She was pleased the cub did not roam far, for she realized that she was slowly catching up to a party of travelers who must have passed her in the night. At times she would stop and listen and hear the hoofbeats of the burri not far in the distance. Even now she realized that a brisk ten-minute's walk would most likely bring her to the party's side. Caution at meeting anyone before she was further into the foothills made it both a worry and a relief to have the party so close. She felt concern that they might recognize her and find a way to send her back and yet relief that, should she be beset by highwaymen, she might not have to depend upon one small thatz for protection.

Karinna brushed the softened crumbs from her hands as the cub began to purr its contentment, and then she scratched hard at her left shoulder. The tiny pests of the forests were finding a haven in the woolen jerkin, as they did with any commonman dressed as she was. For a brief moment, Karinna found herself wishing for the warmth of her bath in the Palace and the feel of soft brocade against her sensitive skin, and then she shook off the thought as she shooed the cub off her chest and prepared to go on.

The forest had become silent during her repast, and she felt vaguely uneasy as she started towards the road. Even the talkative falu were silent in the branches of the thuli trees, and there was no breeze to rustle the leaves above her into the soft ringing she had become accustomed to hearing. Karinna found herself even more aware of every small sound she made as she took slow, careful steps. After a half-hour, she stopped to listen for the hoofbeats that should have been plodding on in the distance, but she could only hear the heavy silence of the late afternoon.
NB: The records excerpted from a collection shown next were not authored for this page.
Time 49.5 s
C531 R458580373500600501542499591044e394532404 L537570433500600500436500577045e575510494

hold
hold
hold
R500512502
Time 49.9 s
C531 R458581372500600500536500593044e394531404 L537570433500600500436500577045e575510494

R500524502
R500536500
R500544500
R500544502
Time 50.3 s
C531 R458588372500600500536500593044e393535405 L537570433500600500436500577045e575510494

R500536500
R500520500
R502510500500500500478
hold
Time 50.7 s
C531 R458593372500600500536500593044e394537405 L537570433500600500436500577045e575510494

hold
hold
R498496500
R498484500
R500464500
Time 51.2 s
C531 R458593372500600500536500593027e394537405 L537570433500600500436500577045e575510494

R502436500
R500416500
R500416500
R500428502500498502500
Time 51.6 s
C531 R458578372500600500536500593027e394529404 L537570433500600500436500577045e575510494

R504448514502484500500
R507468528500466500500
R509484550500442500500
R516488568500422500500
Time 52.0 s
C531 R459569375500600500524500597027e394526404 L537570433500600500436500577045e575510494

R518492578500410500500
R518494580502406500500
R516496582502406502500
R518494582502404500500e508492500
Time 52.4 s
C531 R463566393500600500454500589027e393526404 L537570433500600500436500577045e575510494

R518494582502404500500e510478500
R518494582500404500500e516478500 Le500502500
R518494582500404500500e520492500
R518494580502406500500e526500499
Even the cub caught her mood somehow and kept right at her heel as if she had trained it to do so. Its yellow eyes glowed as if lit from within and swept back and forth in a very adult manner. There was no evidence of a playful cub now, as if the young thatz were maturing in one day's time. When Karinna would stop, the cub would sit and look up at her with glowing eyes and an open mouth which revealed fangs that seemed twice as long as they should have been. At those times Karinna felt the tiniest twinge of unease at being accompanied by the fiercest predator in all of Thaelia, at the same time remembering the strange gentleness she had sensed when in the company of those even larger and fiercer by far than her little companion. The paradox of legend and fact seemed almost incomprehensible, so she would drive it from her mind and move on.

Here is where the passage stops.